Article
Author(s):
The first trial of tranexamic acid in patients with known ongoing intracerebral hemorrhage shows insignificance compared with placebo, with future studies of simpler recruitment methods needed.
Atte Meretoja, MD, PhD, MSc, FRACP
Results from the phase 2 STOP-AUST trial (NCT01702636) revealed that tranexamic acid does not prevent intracerebral hemorrhage growth, despite the treatment being safe with no increases in thromboembolic complications.
In the prospective, double-blind, randomized, placebo-controlled trial, 26 (52%) patients in the placebo group and 22 (44%) in the tranexamic acid group had the primary outcome of intracerebral hemorrhage growth at 24 hours (odds ratio [OR], 0.72; 95% CI, 0.32–1.59; P = 0.41). Additionally, an exploratory post-hoc analysis showed no change in the primary outcome if adjusted for time from onset to therapy in addition to baseline volume (OR, 0.72; 95% CI, 0.32–1.59; P = .43).
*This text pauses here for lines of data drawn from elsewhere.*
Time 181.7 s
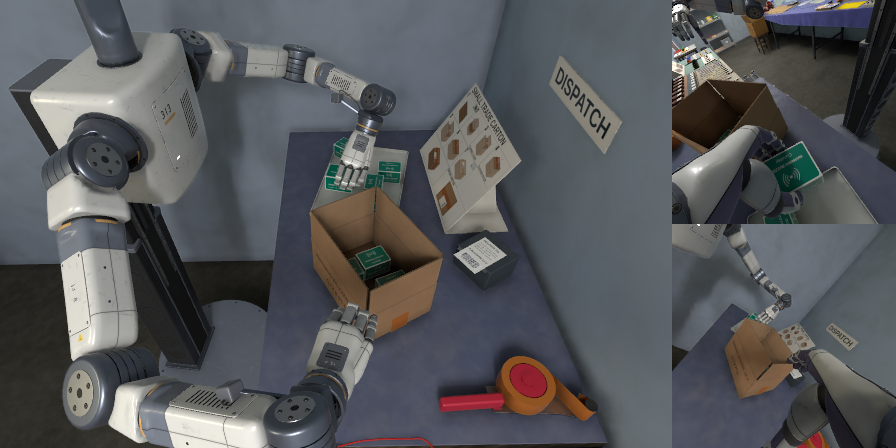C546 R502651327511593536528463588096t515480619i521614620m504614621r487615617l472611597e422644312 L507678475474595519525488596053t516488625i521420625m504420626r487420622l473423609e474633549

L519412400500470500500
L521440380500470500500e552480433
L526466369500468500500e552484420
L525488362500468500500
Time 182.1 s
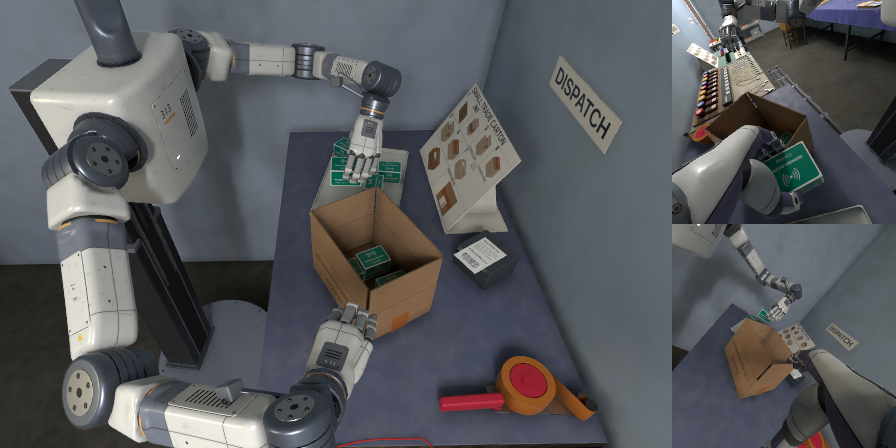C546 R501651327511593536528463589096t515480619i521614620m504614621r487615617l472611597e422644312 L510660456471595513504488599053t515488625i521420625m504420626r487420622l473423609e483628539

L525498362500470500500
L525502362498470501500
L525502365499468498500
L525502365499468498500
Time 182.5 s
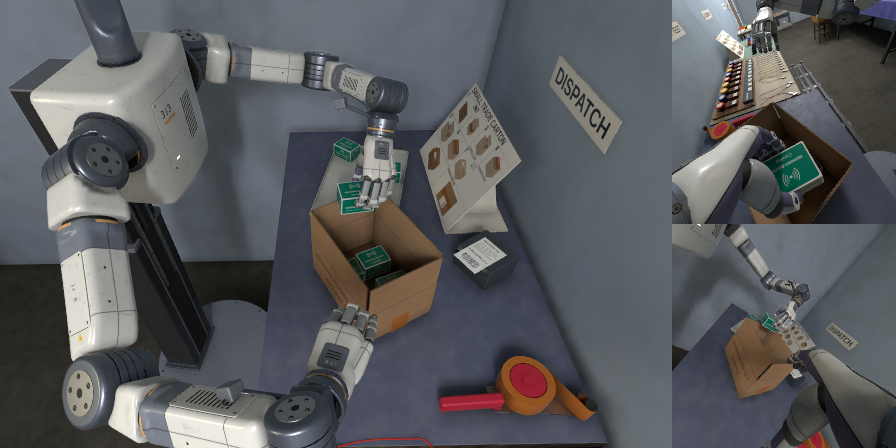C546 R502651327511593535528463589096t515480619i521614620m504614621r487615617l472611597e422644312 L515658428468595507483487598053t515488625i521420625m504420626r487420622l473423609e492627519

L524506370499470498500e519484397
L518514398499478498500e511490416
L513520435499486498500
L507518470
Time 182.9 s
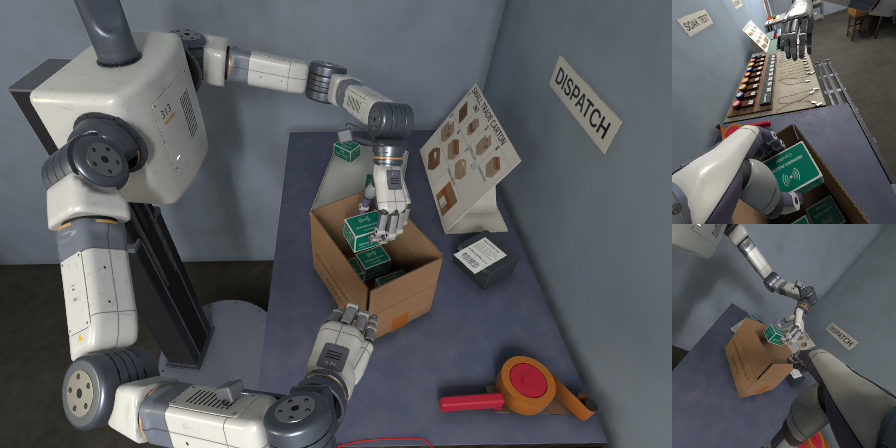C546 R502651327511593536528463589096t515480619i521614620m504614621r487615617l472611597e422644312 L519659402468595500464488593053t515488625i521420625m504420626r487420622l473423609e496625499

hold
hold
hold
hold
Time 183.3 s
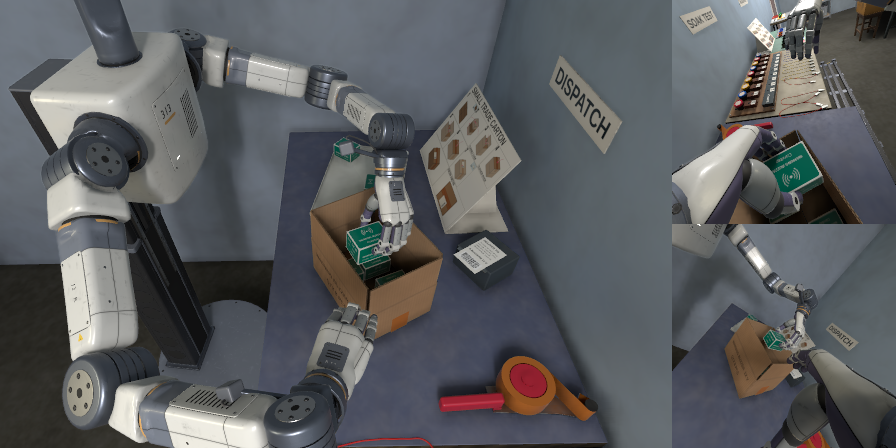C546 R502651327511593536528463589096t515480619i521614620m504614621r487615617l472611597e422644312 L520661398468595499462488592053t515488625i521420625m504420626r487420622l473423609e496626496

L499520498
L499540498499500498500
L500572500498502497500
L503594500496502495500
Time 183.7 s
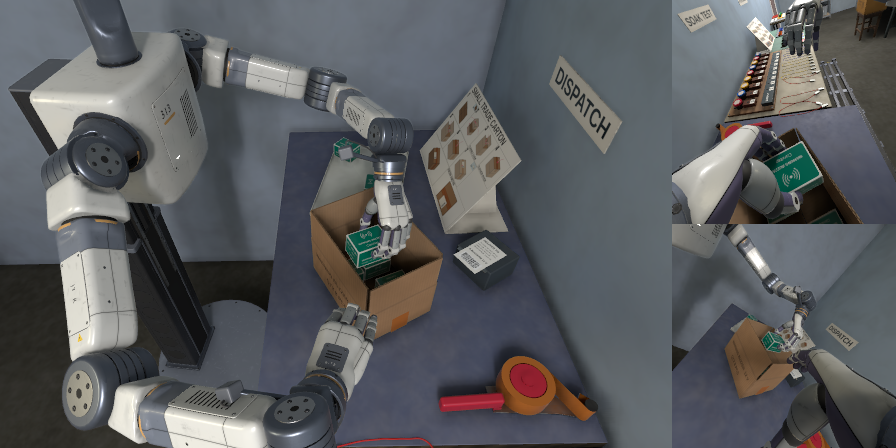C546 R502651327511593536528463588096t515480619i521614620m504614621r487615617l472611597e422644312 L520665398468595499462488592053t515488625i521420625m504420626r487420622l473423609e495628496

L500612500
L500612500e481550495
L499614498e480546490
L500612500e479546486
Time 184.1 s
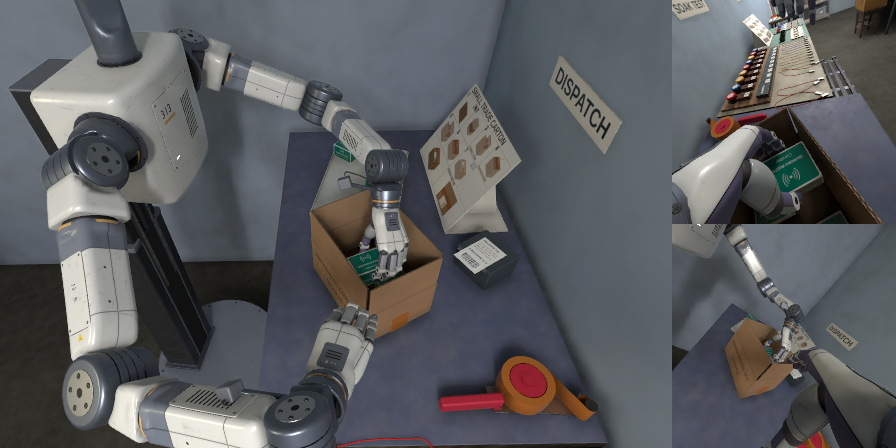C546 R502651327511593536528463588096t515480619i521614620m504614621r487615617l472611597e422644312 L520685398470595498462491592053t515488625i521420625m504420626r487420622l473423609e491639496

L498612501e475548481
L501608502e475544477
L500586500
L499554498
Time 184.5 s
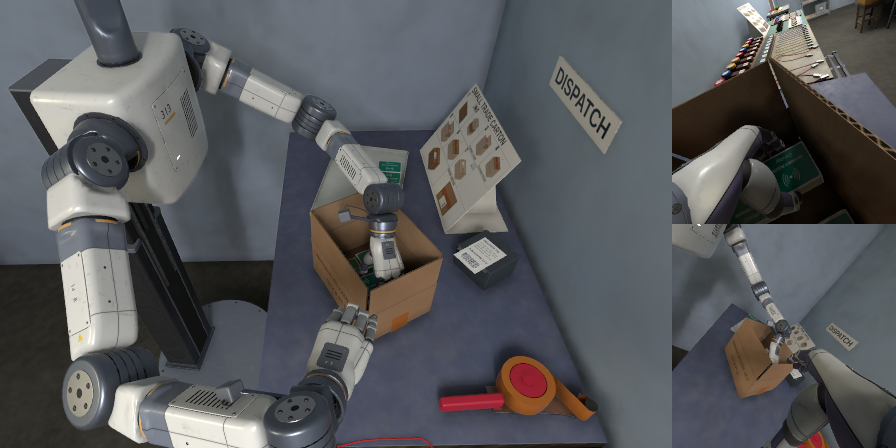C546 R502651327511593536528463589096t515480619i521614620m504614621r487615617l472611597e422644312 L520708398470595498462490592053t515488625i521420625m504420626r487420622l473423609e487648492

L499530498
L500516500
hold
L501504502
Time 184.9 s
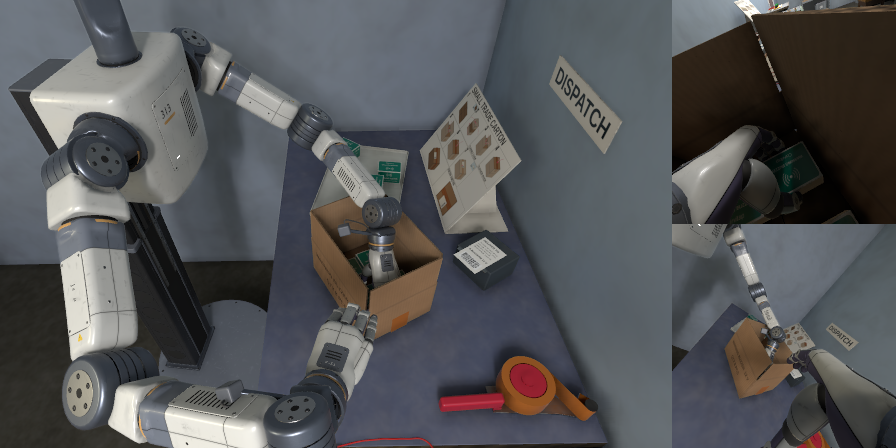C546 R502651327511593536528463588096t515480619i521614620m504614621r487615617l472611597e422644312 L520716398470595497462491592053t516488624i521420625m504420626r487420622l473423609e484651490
Atte Meretoja, MD, PhD, MSc, FRACP, director, Helsinki University Central Hospital, and colleagues aimed to assess whether tranexamic acid reduced intracerebral hemorrhage growth after pre-existing research suggested it may decrease hemorrhage in conditions such as acute trauma and menorrhea.
All told, the investigators noted similar rates of patients who died or had thromboembolic complications between the groups. In total, 8 (16%) and 13 (26%) patients in the placebo and tranexamic acid groups died, respectively. Two (4%) patients in the placebo group reported thromboembolic complications compared to 1 (2%) in the tranexamic group. One death was due to sepsis while all others were due to stroke progression. None of the deaths were considered related to study medication by site investigators or by a central assessor.
READ MORE: Timing is Everything: Very Early Mobilization in Stroke
Predefined subgroups within the study including stroke to treatment time, intracerebral hemorrhage baseline volume and location, Glasgow Coma Scale score, age, gender, and protocol compliance, showed no significant interaction with the treatment effect. A post-hoc analysis of interaction of time to treatment as a continuous variable had a P value of 0.059.
“Because hemorrhage growth is a major cause of morbidity and mortality in acute intracerebral hemorrhage, new, safe, and effective treatments to stem ongoing hemorrhage are urgently required.” Meretoja et al concluded.
At 3 months, the distribution of functional outcome did not fulfil the proportional odds assumptions, and the assumption-free analysis showed no difference between the treatment groups (generalized OR, 1.01; 95% CI 0.63–1.61; P = .97).
Patients included in the study were eligible if they had an acute intracerebral hemorrhage fulfilling clinical criteria (Glasgow Come Scale score of >7, intracerebral hemorrhage volume <70 mL, no identified or suspected secondary cause of intracerebral hemorrhage, no thrombotic events within the previous 12 months, no planned surgery in the next 24 hours, and no use of anticoagulation). Each patient was randomly assigned 1:1 to receive either 1g of intravenous tranexamic acid over 10 minutes followed by 1 g over 8 hours or matching placebo, started within 4.5 hours of symptom onset.
The median intracerebral hemorrhage growth from baseline to 24 hours was 2.7 mL (interquartile range [IQR], 0.1–13.7), being 3.4 mL (IQR, 0.0–16.) for patients in the placebo group and 1.9 mL (IQR, 0.2–9.5) for those in the tranexamic acid group (P = .81).
There were 28 protocol violations within the study occurring in 26 participants, most of which were related to problems with delivering the therapy within 1 hour of baseline imaging.
The authors of the study noted that larger trials of tranexamic acid, with simpler recruitment methods and an earlier treatment window, are justified.